When Lhaskyid performed her first internal exam, shortly after N went into labor, she discovered two things in rapid succession. First, N was already ‘two fingers’ (3 cm) dilated after only an hour of labor. But the real surprise lay beyond the cervix. Rather than the comforting roundness of a head, she felt buttocks. As she manipulated her fingers around to be sure, she felt the little one’s lingam and almost cried out. Not because he was a boy, and she had just touched the organ that signified this. But because this baby was not headfirst. 
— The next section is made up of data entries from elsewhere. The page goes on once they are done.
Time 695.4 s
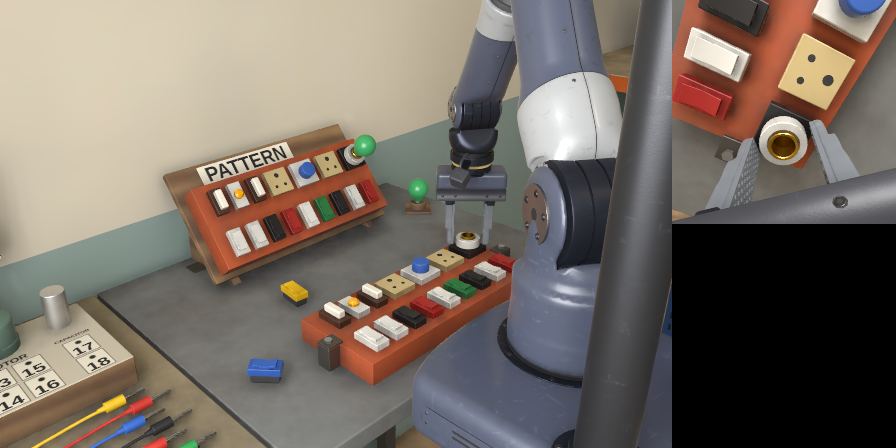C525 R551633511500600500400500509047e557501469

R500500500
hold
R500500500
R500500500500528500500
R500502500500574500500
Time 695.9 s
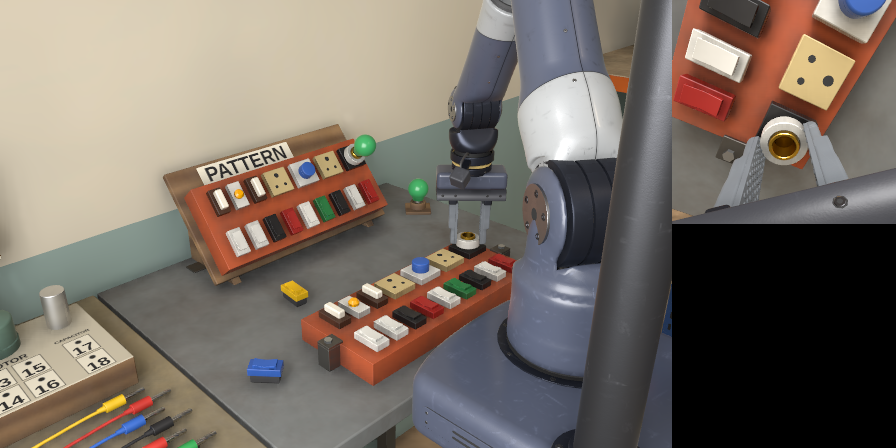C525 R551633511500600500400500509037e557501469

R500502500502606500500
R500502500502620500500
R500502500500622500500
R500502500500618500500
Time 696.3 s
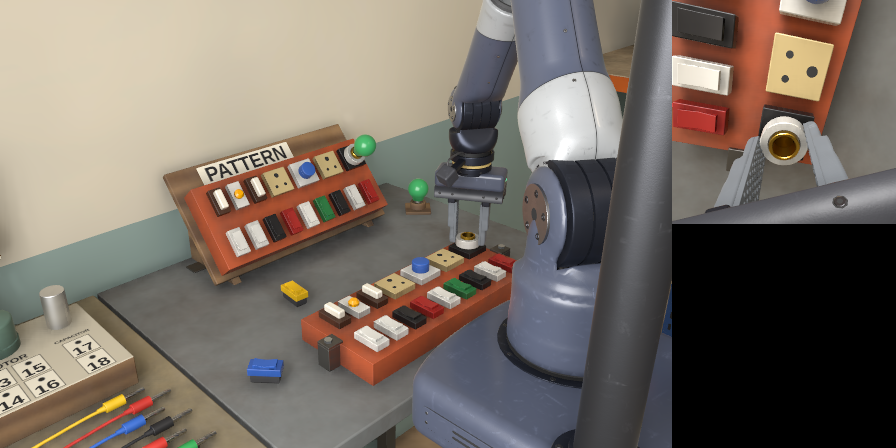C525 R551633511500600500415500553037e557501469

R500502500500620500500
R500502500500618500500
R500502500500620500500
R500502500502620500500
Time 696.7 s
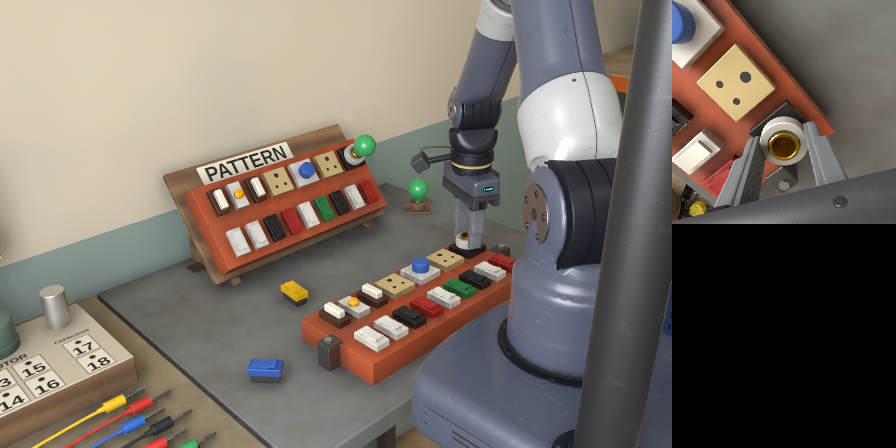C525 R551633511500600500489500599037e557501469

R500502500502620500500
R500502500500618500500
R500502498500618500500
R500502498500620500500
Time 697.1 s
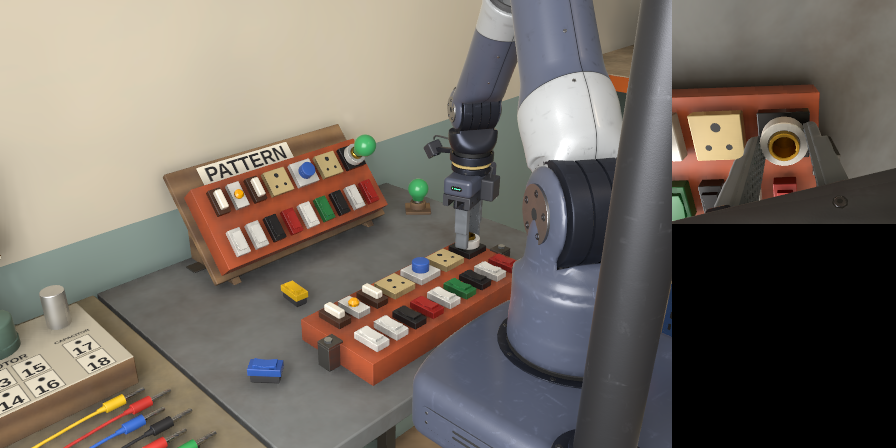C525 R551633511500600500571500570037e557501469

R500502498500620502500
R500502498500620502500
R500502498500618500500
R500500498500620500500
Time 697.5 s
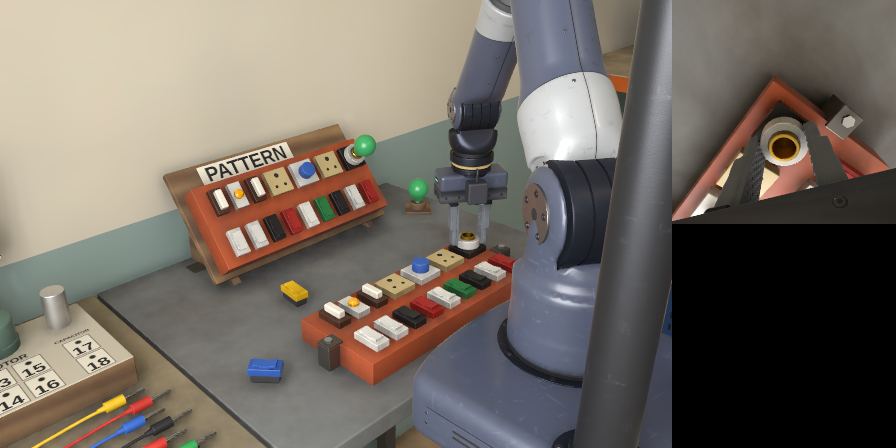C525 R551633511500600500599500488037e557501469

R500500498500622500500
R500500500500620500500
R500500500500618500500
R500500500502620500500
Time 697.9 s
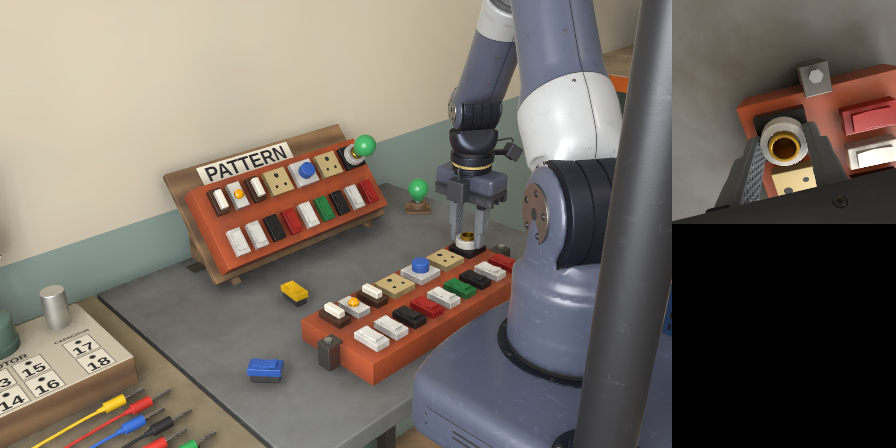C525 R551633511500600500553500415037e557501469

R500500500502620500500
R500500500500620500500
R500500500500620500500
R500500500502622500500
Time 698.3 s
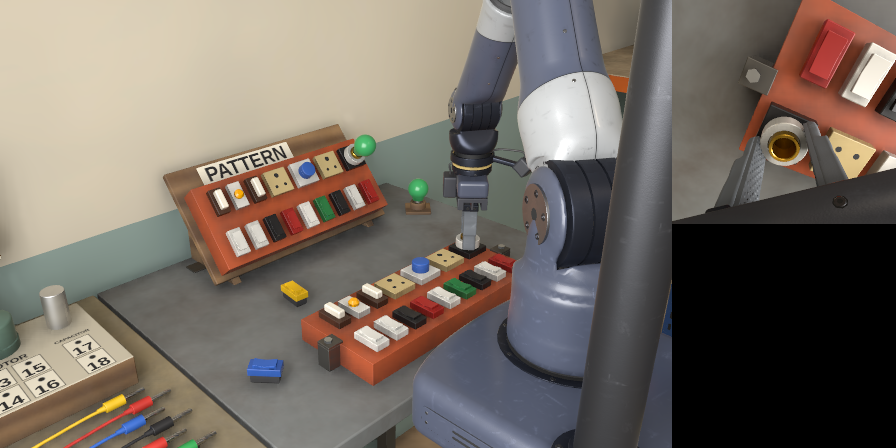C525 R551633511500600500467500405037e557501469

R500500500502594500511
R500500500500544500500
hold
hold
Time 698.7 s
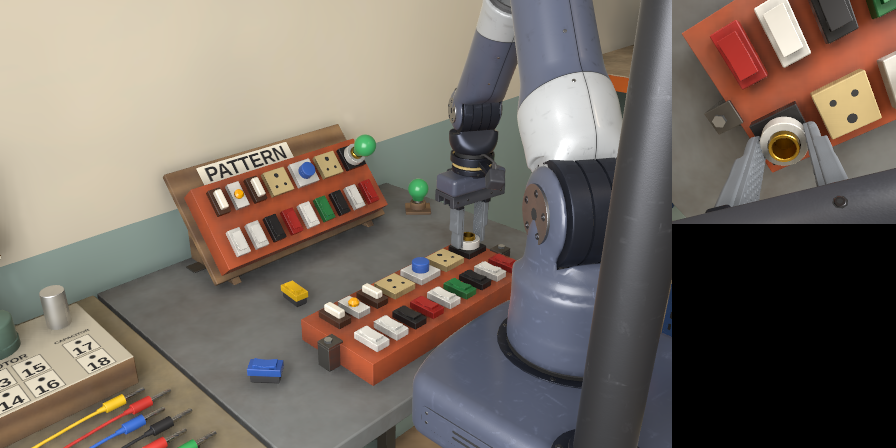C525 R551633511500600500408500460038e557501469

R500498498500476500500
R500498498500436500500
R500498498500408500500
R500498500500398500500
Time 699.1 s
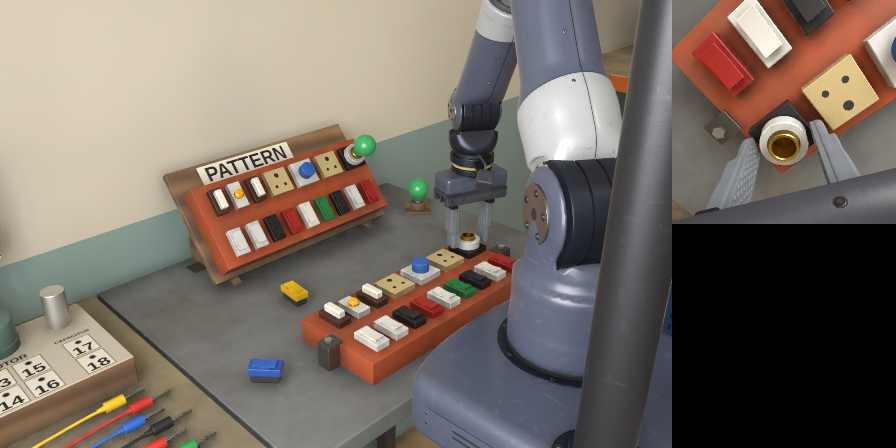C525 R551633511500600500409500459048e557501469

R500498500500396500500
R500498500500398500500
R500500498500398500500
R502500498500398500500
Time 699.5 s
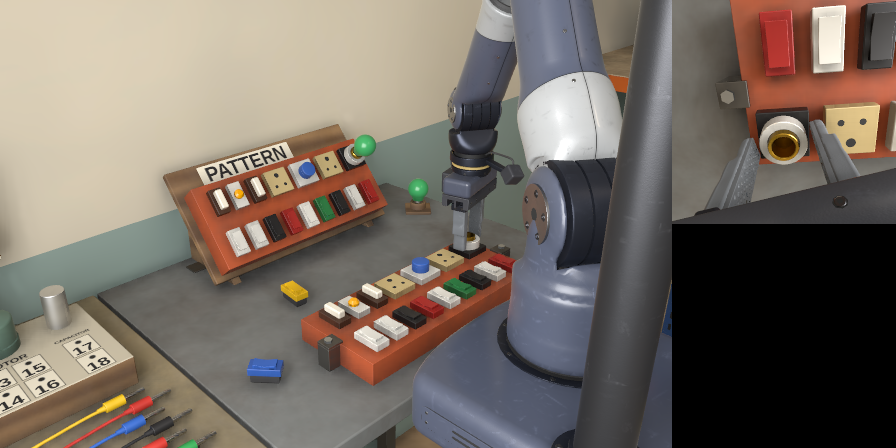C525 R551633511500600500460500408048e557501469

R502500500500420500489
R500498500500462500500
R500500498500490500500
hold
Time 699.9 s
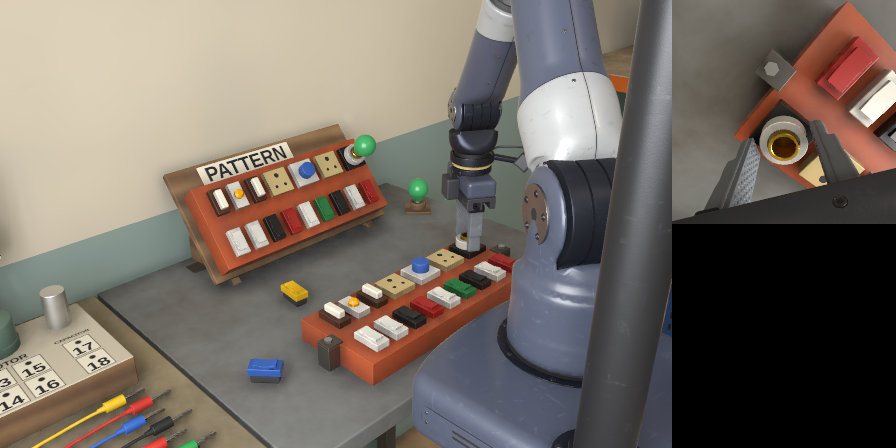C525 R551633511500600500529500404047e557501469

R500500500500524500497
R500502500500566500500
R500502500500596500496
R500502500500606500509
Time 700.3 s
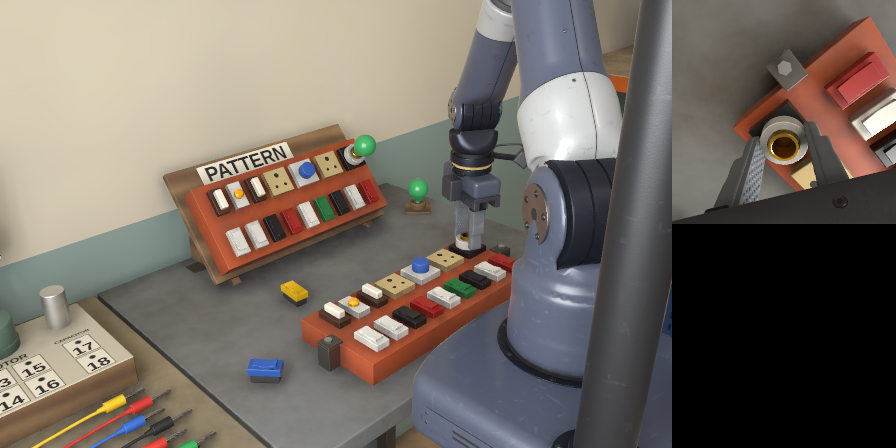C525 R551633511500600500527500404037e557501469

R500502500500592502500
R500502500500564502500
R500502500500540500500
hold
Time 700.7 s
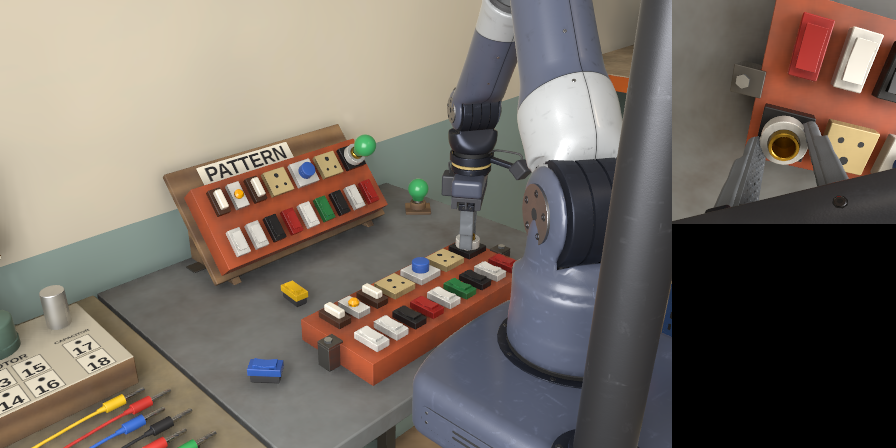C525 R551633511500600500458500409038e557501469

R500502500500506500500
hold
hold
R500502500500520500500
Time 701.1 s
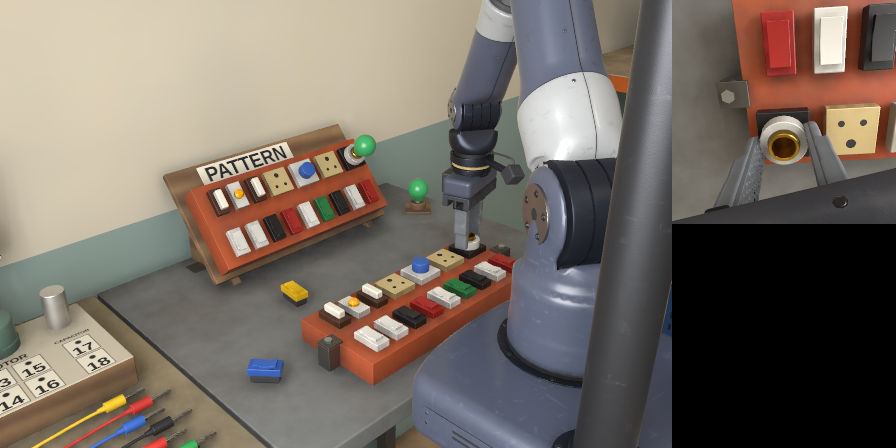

She had delivered many breeches in her life, but none of them twins, and always with a backup helper. She knew the problems a breech could cause---the cord could squeezed or tangled and cut off oxygen to the baby, or the head or shoulders could get stuck on the way out. Even more critically, Zangskar's only labor room, at the primary health clinic where she worked, had no emergency facilities for a cesarean. The nearest hospital was an 18-hour drive away, over a high pass that still lay under several feet of snow. 

L finished her exam, smiled, and told her sister she would soon have the baby. Then she went into the next room to think. She sent her mother off to call Karsha's most skilled birth attendant, a medical assistant, while she made some butter tea. 

The medical assistant was perplexed when he arrived. Lhaskyid had delivered many babies in her life and usually did so on her own. Why had she called him. When he performed his exam, he nearly gasped, but kept his face as straight as possible for N's benefit. Maybe it helped that he talked to Lhaskyid in Urdu rather than Zangskari so that N never suspected anything. Maybe it was that N never realized she had twins until after the whole thing was over and so she wasn’t overwhelmed from the beginning. Maybe it the fact that two very experienced birth attendants knew as much to follow the ‘hands off the breech’ policy. A few short hours, the twins were born, an hour apart, in perfect health. 

In the first year after their birth, N's twins had a few bouts of fever and diarrhea. My twins spent the first three months in the Intensive Care Nursery at Dartmouth Hospital with very few complications and showed no signs of prematurity at the end of twelve months. 

Both sets of twins, for very different reasons, outwitted the odds against them.